Mast
To ABC’s Stossel, regulations
are the real killer
There was a time when John Stossel believed consumers needed lawyers, regulators and reporters to protect them from predatory businesses. That time was 30 years ago when he began his career as a consumer reporter. But his views have changed over the years. Now he sees how regulations stifle business and suffocate the economy.
Stossel, now a reporter for ABC’s 20/20, described his current views in a talk at the Neighborhood Cleaners Association TexCare exhibition last month where he was the keynote speaker.
Regulations have both direct costs and indirect costs, he said. First, there is the direct cost of dealing with them, then indirectly the loss of focus on the business because of the distraction of trying to understand and comply with the rules.
Making matters worse, many of the rules simply don’t work, he said. That’s because that while good business people are busy complying, the bad ones still get away with whatever the regulations were aimed at preventing.
“Government regulations may make us less safe,” he said. “They interfere with our freedom and there are unexpected side effects.”
As an example he cited anti-drug laws which have had a host of negative unintended consequences.
“The law creates the crime,” he said, and from that, we get more criminal activity, not just drug use but all types street crime. Honest employment suffers when youths choose to join in the more lucrative illegal drug trade. Out of that grow rich criminal gangs who create the potential for corruption of law enforcement officials.

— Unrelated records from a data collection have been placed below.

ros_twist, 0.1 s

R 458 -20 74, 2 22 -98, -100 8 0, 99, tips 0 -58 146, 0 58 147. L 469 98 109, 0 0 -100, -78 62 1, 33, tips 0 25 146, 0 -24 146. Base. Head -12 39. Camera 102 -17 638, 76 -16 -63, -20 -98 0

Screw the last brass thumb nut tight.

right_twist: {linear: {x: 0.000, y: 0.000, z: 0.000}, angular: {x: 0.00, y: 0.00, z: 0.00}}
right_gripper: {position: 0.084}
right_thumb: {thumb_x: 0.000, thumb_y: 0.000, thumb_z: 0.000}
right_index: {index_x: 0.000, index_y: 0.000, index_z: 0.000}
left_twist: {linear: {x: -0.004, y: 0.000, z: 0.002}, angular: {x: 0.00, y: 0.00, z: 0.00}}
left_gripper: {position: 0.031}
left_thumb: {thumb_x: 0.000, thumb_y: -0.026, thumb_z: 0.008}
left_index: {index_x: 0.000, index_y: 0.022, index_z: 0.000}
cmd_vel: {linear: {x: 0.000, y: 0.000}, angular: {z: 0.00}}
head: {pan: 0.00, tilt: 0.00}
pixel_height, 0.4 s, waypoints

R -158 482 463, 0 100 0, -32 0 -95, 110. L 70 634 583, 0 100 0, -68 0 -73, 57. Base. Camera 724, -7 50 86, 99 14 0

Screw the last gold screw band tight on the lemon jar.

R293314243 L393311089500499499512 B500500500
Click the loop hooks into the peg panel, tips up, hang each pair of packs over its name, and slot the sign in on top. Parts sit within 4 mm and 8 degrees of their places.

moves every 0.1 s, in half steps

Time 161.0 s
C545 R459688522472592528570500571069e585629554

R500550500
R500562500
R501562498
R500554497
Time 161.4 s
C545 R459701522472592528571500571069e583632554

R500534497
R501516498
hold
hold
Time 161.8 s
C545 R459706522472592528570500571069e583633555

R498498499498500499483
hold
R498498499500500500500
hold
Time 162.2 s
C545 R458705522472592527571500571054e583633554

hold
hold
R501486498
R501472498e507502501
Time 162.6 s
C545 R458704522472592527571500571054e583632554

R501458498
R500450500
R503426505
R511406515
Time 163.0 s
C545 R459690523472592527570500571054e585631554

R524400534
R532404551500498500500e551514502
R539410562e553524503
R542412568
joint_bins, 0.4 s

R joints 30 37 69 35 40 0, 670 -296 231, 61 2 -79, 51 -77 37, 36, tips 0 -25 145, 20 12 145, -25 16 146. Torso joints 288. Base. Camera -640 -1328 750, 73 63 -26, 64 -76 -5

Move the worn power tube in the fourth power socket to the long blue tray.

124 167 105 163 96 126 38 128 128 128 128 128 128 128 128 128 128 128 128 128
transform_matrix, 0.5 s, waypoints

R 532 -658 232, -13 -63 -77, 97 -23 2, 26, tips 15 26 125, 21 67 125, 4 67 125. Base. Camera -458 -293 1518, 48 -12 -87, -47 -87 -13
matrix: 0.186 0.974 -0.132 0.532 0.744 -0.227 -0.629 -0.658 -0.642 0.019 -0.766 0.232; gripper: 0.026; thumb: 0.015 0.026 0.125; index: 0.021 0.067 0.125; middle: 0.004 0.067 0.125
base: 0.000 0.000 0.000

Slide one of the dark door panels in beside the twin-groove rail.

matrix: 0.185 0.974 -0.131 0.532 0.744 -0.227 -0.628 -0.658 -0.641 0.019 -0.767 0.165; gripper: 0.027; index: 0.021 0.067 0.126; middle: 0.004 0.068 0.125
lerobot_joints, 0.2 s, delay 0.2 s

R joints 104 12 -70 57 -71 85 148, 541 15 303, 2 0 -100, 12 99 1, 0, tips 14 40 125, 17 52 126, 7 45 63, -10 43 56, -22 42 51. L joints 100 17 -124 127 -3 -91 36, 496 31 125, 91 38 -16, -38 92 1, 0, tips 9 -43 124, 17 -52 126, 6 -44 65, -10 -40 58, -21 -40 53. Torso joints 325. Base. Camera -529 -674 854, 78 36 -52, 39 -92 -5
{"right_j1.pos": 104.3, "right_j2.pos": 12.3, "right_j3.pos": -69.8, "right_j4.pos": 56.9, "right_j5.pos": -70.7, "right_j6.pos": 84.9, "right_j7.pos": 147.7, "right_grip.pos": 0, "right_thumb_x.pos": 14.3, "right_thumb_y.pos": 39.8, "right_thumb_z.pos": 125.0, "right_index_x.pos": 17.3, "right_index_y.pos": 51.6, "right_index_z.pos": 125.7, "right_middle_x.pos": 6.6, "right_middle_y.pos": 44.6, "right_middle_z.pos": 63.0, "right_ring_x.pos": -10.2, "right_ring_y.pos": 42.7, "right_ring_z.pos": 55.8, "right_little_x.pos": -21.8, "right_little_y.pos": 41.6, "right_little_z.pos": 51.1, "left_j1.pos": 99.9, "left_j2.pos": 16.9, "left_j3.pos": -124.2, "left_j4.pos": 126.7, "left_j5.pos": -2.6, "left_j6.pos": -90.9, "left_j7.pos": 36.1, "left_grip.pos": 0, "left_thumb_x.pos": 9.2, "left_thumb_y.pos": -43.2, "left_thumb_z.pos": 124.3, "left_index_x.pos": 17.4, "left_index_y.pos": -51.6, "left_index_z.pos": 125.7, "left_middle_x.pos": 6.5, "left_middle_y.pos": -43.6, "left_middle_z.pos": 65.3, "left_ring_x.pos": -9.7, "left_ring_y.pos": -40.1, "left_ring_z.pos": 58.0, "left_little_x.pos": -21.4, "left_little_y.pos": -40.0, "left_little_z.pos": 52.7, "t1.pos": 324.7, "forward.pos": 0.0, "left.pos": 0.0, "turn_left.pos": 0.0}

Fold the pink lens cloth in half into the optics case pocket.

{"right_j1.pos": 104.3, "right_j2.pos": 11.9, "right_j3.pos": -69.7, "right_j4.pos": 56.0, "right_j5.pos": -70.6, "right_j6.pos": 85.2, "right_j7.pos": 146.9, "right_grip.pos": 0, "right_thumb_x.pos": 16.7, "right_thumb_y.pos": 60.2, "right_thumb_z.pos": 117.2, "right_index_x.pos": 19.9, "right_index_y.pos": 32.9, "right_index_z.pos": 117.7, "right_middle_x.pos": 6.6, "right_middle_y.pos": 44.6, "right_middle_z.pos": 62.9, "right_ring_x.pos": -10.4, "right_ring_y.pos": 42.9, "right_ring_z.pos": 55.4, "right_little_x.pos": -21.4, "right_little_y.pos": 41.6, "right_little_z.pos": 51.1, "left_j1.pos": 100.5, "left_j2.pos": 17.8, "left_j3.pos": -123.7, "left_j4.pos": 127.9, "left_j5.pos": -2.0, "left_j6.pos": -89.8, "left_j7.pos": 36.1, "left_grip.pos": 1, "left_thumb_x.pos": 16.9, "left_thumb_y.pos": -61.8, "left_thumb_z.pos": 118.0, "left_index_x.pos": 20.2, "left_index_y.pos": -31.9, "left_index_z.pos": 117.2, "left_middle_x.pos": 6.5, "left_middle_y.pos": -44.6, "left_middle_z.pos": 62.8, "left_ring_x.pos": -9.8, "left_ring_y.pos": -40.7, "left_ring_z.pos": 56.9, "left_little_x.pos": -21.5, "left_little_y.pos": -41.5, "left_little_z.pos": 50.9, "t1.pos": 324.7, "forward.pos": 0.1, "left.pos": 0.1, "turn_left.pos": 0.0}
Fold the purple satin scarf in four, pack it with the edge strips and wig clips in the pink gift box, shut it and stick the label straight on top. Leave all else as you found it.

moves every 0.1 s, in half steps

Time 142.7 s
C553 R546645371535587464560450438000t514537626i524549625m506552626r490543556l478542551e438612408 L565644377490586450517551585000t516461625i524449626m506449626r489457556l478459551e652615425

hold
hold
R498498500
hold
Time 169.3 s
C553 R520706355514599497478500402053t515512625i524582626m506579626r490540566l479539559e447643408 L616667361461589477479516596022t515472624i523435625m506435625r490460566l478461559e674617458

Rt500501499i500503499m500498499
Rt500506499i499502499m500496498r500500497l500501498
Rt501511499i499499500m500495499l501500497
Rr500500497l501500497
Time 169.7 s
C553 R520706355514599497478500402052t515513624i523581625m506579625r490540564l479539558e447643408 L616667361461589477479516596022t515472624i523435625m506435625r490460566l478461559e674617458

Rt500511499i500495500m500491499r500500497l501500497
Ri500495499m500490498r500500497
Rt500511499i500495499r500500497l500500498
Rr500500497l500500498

“All this is done to protect us from ourselves,” Stossel said.
Meanwhile, another set of laws hurts the legitimate drug business. Because of Food and Drug Administration rules, Stossel said it now takes years and millions of dollars to get a new drug approved. Meanwhile, many people die who might benefit if the new drugs were available.
“Markets solve problems better than regulators,” Stossel said. The government, he said, simply doesn’t run things very well. “Private groups could do the job better, cheaper and quicker.”
But Stossel had criticism for one type of a free-market solution that isn’t working very well: trial lawyers.
“In theory it is good, but it is wrong in practice.”
The problem, he said, is that people “working on the edge of life and death,” like medical professionals, are the ones who are attacked by the lawyers. Because of the risk of lawsuits, many people are leaving the medical professions, he said.
But don’t we need the government to protect us? Yes, Stossel said, the government has a legitimate role to play in protecting citizens. But the hazards are not as great as we think because we are always scaring ourselves so much, Stossel said.
“We run from scare to scare without putting things in perspective,” he said. Stossel said he ran into resistance when, as a reporter, he refused to do a story on a particular scare-of-the-day, instead offering to do one that listed the likelihood of an individual suffering any of several causes of death so that various types of risks could be compared and evaluated.
For the NCA audience, he provided just such a chart. At the low end of the chart was flying in a commercial airliner. Next on the list was toxic waste. A person’s chance of dying in a fire or of murder ranked a little higher.
Any of those risks rank high on most people’s fear list. But Stossel said there is an everyday activity that is far more risky: driving a car.
The irony comes, he said, when people are made afraid to fly, instead using their cars to travel. They are far more likely to be killed in a car wreck than an airplane crash.
Ranked highest on Stossel’s cause of death list was poverty.
“Poor people can’t afford the things that keep people alive,” he said. “Wealthier is healthier.”
And therein lies part of his argument against regulation.
“When it takes longer to develop a business because of regulations, it kills people because the economy is depressed.”
A fear of innovation and new technology is also dragging down the economy, Stossel said.
As an example, he asked audience members if they would be willing to take a chance on a new energy source for their homes which is odorless and environmentally friendly but carries some risk of death — perhaps 200 people a year using it might die from it.
Most audience members were disinclined to take the risk — until Stossel pointed out that he was describing natural gas, which is already widely used.
“What’s happened? When did we become a nation of wimps? We’re living longer than every and much of it is due to technology that we fear so much.
“When people take risks it creates a freer, more resilient society. The real heroes aren't the ‘consumerists,” but the people who work to provide new products, better, faster and cheaper,” he said.